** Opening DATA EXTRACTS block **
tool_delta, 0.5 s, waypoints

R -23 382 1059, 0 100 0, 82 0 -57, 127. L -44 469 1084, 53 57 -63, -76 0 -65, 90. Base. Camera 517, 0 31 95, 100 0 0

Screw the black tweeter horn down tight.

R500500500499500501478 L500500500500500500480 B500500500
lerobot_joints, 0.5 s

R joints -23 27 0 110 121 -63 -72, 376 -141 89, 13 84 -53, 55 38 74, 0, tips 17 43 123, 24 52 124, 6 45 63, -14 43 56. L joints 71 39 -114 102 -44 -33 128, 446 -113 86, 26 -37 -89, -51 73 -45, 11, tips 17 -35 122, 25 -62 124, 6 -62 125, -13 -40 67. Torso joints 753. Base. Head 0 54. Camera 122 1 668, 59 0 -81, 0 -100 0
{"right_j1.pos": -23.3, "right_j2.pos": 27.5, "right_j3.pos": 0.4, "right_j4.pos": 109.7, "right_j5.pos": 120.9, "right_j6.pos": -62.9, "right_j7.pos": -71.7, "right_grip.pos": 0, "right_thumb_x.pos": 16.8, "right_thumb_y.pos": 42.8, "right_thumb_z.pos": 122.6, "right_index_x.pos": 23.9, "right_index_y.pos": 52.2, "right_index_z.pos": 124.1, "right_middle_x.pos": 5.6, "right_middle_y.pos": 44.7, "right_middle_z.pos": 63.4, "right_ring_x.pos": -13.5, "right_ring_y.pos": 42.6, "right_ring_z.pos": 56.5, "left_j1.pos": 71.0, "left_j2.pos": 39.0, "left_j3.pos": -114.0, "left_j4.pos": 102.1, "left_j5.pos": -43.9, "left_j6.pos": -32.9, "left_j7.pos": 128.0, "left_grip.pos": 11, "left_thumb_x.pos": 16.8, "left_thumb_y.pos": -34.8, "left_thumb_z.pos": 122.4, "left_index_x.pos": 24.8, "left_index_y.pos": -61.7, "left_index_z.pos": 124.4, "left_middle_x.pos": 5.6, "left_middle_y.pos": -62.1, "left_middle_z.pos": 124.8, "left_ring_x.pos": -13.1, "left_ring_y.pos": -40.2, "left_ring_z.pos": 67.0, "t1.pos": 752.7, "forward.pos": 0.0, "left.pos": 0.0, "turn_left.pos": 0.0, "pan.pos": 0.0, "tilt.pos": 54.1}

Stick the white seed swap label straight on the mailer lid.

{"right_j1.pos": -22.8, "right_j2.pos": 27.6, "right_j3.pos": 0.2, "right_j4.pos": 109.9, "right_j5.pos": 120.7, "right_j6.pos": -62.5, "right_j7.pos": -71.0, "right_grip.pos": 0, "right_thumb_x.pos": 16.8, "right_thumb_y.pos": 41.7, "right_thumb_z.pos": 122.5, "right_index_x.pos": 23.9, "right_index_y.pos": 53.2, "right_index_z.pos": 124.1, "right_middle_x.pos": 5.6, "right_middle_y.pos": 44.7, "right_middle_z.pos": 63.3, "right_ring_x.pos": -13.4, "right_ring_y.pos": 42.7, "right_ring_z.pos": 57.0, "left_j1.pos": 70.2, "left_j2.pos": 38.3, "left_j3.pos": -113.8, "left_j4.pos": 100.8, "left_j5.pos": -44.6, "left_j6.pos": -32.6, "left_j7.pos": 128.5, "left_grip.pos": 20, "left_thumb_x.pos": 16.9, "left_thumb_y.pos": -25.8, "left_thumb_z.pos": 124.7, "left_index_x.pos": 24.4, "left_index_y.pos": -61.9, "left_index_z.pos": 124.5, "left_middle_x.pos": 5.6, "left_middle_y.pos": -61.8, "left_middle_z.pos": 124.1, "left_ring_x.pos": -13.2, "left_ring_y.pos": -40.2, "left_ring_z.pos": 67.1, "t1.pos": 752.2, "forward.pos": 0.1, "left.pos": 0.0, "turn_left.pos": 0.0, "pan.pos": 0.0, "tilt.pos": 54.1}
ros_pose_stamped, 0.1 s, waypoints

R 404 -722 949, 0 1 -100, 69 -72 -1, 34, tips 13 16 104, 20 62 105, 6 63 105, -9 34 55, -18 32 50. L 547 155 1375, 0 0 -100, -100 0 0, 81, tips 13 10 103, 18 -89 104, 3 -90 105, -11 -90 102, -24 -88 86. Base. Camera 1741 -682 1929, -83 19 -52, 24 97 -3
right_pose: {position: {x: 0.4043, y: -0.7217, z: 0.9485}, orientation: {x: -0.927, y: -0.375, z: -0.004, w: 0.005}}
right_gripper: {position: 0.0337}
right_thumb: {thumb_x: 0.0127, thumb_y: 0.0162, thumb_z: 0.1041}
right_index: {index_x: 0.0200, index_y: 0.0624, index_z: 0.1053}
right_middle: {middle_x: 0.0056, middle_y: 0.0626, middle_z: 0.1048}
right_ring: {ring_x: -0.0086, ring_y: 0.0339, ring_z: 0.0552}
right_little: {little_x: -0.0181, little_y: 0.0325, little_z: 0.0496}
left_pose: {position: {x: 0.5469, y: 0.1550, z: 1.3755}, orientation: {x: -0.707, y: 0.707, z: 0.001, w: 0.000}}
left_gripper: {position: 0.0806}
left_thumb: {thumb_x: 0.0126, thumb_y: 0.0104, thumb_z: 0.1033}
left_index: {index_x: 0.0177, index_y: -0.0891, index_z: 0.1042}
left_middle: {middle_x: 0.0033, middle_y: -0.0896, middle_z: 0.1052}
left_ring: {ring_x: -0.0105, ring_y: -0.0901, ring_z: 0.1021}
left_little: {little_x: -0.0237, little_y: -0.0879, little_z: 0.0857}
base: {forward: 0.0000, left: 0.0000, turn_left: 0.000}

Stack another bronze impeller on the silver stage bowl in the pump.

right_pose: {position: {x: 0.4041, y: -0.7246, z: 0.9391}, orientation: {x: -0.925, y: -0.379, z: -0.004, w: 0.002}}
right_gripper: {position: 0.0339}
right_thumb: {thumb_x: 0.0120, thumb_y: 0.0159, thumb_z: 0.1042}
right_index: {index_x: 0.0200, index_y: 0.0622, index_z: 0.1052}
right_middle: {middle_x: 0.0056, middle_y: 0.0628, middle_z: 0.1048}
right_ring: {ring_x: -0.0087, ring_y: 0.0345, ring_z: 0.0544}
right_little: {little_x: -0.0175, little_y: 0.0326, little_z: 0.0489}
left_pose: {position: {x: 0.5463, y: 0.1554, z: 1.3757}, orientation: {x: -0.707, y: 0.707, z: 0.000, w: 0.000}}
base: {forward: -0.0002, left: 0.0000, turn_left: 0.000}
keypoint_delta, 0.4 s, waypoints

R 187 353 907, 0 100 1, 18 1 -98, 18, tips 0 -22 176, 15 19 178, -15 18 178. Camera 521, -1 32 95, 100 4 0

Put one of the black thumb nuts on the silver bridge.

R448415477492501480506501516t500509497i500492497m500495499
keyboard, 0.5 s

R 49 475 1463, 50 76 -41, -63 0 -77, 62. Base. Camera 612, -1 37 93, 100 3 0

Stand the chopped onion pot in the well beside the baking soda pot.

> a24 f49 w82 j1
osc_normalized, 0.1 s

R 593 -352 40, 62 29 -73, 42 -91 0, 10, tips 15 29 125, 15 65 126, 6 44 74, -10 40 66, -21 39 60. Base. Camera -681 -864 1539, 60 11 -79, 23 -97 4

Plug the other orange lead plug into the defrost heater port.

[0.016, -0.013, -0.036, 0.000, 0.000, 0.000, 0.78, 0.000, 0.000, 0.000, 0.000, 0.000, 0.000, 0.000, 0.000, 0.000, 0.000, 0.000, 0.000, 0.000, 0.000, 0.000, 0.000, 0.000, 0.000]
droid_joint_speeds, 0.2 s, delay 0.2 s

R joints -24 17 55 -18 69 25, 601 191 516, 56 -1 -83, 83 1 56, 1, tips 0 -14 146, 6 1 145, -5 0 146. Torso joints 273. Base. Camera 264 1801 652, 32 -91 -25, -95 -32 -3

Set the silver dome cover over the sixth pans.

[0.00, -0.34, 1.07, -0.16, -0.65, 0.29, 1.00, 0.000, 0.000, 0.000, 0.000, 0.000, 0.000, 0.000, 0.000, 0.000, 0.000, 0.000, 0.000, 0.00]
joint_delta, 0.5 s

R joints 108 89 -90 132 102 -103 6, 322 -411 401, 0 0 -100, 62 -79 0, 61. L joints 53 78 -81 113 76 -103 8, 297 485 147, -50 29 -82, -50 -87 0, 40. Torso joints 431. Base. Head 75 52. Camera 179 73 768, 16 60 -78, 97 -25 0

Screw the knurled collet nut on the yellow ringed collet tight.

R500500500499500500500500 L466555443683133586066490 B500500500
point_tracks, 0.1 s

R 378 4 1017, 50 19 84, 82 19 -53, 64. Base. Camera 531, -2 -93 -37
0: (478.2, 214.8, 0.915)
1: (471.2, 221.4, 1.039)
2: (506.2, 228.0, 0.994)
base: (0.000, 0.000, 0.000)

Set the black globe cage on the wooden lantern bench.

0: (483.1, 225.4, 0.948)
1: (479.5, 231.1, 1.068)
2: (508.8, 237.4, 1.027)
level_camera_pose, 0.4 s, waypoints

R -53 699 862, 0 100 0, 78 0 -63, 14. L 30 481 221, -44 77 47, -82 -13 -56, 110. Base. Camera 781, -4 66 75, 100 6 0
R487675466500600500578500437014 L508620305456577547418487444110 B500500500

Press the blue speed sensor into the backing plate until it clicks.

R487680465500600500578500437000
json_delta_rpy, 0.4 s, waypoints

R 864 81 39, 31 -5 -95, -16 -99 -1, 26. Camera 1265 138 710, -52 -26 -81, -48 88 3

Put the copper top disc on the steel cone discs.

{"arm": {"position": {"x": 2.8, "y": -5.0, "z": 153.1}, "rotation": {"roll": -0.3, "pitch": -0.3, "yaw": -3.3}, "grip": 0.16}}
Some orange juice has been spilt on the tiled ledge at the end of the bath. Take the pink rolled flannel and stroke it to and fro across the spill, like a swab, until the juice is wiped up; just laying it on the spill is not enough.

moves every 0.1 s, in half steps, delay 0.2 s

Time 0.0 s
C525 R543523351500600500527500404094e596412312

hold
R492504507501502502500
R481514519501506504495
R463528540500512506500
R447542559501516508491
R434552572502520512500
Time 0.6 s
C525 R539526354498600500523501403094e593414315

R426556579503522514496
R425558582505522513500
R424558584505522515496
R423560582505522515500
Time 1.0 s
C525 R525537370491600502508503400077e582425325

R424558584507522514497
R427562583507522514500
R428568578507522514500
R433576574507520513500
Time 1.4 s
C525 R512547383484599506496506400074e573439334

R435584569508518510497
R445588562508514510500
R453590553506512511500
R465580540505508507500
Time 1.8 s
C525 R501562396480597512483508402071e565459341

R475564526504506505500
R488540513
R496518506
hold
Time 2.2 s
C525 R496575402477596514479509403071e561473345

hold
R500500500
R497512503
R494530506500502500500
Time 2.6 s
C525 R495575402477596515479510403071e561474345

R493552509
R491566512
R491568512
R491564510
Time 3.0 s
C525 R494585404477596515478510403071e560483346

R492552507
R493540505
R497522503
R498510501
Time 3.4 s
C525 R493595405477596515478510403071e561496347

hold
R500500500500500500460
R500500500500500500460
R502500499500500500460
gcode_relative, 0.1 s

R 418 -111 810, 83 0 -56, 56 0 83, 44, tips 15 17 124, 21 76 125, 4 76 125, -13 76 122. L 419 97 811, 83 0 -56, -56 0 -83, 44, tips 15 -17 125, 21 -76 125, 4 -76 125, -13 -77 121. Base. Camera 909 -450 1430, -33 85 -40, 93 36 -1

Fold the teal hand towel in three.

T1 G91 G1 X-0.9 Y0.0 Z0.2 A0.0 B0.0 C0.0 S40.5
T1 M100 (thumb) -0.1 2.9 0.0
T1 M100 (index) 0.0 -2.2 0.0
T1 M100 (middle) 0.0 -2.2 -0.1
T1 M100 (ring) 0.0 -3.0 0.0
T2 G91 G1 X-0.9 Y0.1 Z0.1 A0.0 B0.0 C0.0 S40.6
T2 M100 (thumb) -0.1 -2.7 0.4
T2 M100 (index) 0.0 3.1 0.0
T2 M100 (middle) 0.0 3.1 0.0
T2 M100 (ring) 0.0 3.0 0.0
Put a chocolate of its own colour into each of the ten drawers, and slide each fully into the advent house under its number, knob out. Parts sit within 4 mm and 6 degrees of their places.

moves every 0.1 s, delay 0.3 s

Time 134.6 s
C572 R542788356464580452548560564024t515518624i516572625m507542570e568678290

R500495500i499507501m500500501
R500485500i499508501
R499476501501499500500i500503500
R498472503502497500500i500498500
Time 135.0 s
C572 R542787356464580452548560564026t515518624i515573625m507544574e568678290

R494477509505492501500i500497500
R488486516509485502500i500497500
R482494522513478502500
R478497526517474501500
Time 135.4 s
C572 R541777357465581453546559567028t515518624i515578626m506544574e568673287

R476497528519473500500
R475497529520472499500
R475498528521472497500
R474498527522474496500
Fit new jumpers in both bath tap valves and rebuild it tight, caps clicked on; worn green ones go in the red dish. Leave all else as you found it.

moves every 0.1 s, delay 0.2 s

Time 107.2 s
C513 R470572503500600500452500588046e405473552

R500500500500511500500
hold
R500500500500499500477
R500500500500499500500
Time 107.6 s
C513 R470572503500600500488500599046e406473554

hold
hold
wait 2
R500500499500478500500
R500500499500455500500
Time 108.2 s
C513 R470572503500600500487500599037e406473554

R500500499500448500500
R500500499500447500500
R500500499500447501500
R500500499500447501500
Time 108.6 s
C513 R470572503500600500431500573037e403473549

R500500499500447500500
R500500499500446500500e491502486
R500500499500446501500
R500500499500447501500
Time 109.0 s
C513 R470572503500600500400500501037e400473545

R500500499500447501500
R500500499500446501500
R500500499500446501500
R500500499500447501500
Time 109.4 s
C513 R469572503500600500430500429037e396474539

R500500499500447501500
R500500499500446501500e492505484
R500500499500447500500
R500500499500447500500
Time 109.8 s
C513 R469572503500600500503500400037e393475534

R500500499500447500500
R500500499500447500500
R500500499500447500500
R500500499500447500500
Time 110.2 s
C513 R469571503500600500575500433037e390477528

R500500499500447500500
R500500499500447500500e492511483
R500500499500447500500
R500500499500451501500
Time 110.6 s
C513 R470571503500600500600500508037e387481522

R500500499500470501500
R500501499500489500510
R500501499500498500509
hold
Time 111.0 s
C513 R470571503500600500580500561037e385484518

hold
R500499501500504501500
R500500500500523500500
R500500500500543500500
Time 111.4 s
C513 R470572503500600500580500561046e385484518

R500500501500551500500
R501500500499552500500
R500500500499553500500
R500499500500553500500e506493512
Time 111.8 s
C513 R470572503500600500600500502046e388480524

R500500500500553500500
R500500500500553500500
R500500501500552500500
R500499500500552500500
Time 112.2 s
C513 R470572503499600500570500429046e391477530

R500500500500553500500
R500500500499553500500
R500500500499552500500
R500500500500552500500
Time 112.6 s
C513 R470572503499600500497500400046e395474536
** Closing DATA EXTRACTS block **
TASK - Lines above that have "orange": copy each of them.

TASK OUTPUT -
Plug the other orange lead plug into the defrost heater port.
Some orange juice has been spilt on the tiled ledge at the end of the bath. Take the pink rolled flannel and stroke it to and fro across the spill, like a swab, until the juice is wiped up; just laying it on the spill is not enough.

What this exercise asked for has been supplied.